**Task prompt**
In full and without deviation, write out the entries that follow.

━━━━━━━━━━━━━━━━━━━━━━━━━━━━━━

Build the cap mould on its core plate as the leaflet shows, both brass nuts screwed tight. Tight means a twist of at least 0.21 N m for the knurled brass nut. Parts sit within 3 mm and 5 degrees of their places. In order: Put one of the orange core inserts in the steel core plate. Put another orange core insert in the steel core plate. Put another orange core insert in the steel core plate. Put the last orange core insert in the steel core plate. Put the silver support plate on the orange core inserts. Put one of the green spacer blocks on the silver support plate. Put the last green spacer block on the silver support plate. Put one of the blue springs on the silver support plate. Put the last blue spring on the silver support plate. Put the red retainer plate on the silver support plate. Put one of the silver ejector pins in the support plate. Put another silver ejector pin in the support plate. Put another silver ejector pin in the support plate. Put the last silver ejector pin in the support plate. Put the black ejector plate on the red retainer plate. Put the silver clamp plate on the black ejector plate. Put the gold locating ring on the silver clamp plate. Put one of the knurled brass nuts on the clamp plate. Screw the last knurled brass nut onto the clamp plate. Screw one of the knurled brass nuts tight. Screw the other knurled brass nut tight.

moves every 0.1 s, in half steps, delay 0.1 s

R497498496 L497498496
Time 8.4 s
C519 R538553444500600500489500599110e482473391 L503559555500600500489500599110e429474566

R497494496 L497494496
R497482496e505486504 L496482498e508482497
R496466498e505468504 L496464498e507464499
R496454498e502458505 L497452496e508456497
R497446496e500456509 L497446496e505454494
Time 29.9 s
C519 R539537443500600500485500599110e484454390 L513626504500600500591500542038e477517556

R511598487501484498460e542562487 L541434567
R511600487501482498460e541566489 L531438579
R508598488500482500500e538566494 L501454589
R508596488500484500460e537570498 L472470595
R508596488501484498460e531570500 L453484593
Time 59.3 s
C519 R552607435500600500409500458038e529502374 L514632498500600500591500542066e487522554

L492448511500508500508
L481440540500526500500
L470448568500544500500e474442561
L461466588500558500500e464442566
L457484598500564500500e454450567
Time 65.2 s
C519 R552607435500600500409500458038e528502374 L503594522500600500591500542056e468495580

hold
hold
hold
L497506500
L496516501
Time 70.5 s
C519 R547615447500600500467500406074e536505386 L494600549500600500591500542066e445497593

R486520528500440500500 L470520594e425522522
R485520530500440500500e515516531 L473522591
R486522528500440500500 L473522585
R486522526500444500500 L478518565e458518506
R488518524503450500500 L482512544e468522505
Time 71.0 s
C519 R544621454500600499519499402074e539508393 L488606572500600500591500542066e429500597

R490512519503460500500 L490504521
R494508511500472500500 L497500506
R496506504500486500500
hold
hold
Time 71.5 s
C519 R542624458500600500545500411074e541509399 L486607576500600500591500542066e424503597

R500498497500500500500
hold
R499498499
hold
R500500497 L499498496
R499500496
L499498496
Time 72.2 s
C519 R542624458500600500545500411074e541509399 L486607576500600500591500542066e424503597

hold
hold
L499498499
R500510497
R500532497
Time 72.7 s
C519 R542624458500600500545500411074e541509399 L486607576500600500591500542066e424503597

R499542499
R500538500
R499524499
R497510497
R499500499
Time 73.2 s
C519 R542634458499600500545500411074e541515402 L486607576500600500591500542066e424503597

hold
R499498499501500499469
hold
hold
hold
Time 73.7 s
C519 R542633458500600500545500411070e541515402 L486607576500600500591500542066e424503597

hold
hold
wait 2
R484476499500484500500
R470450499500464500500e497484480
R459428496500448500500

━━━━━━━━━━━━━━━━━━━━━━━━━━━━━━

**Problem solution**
Build the cap mould on its core plate as the leaflet shows, both brass nuts screwed tight. Tight means a twist of at least 0.21 N m for the knurled brass nut. Parts sit within 3 mm and 5 degrees of their places. In order: Put one of the orange core inserts in the steel core plate. Put another orange core insert in the steel core plate. Put another orange core insert in the steel core plate. Put the last orange core insert in the steel core plate. Put the silver support plate on the orange core inserts. Put one of the green spacer blocks on the silver support plate. Put the last green spacer block on the silver support plate. Put one of the blue springs on the silver support plate. Put the last blue spring on the silver support plate. Put the red retainer plate on the silver support plate. Put one of the silver ejector pins in the support plate. Put another silver ejector pin in the support plate. Put another silver ejector pin in the support plate. Put the last silver ejector pin in the support plate. Put the black ejector plate on the red retainer plate. Put the silver clamp plate on the black ejector plate. Put the gold locating ring on the silver clamp plate. Put one of the knurled brass nuts on the clamp plate. Screw the last knurled brass nut onto the clamp plate. Screw one of the knurled brass nuts tight. Screw the other knurled brass nut tight.

moves every 0.1 s, in half steps, delay 0.1 s

R497498496 L497498496
Time 8.4 s
C519 R538553444500600500489500599110e482473391 L503559555500600500489500599110e429474566

R497494496 L497494496
R497482496e505486504 L496482498e508482497
R496466498e505468504 L496464498e507464499
R496454498e502458505 L497452496e508456497
R497446496e500456509 L497446496e505454494
Time 29.9 s
C519 R539537443500600500485500599110e484454390 L513626504500600500591500542038e477517556

R511598487501484498460e542562487 L541434567
R511600487501482498460e541566489 L531438579
R508598488500482500500e538566494 L501454589
R508596488500484500460e537570498 L472470595
R508596488501484498460e531570500 L453484593
Time 59.3 s
C519 R552607435500600500409500458038e529502374 L514632498500600500591500542066e487522554

L492448511500508500508
L481440540500526500500
L470448568500544500500e474442561
L461466588500558500500e464442566
L457484598500564500500e454450567
Time 65.2 s
C519 R552607435500600500409500458038e528502374 L503594522500600500591500542056e468495580

hold
hold
hold
L497506500
L496516501
Time 70.5 s
C519 R547615447500600500467500406074e536505386 L494600549500600500591500542066e445497593

R486520528500440500500 L470520594e425522522
R485520530500440500500e515516531 L473522591
R486522528500440500500 L473522585
R486522526500444500500 L478518565e458518506
R488518524503450500500 L482512544e468522505
Time 71.0 s
C519 R544621454500600499519499402074e539508393 L488606572500600500591500542066e429500597

R490512519503460500500 L490504521
R494508511500472500500 L497500506
R496506504500486500500
hold
hold
Time 71.5 s
C519 R542624458500600500545500411074e541509399 L486607576500600500591500542066e424503597

R500498497500500500500
hold
R499498499
hold
R500500497 L499498496
R499500496
L499498496
Time 72.2 s
C519 R542624458500600500545500411074e541509399 L486607576500600500591500542066e424503597

hold
hold
L499498499
R500510497
R500532497
Time 72.7 s
C519 R542624458500600500545500411074e541509399 L486607576500600500591500542066e424503597

R499542499
R500538500
R499524499
R497510497
R499500499
Time 73.2 s
C519 R542634458499600500545500411074e541515402 L486607576500600500591500542066e424503597

hold
R499498499501500499469
hold
hold
hold
Time 73.7 s
C519 R542633458500600500545500411070e541515402 L486607576500600500591500542066e424503597

hold
hold
wait 2
R484476499500484500500
R470450499500464500500e497484480
R459428496500448500500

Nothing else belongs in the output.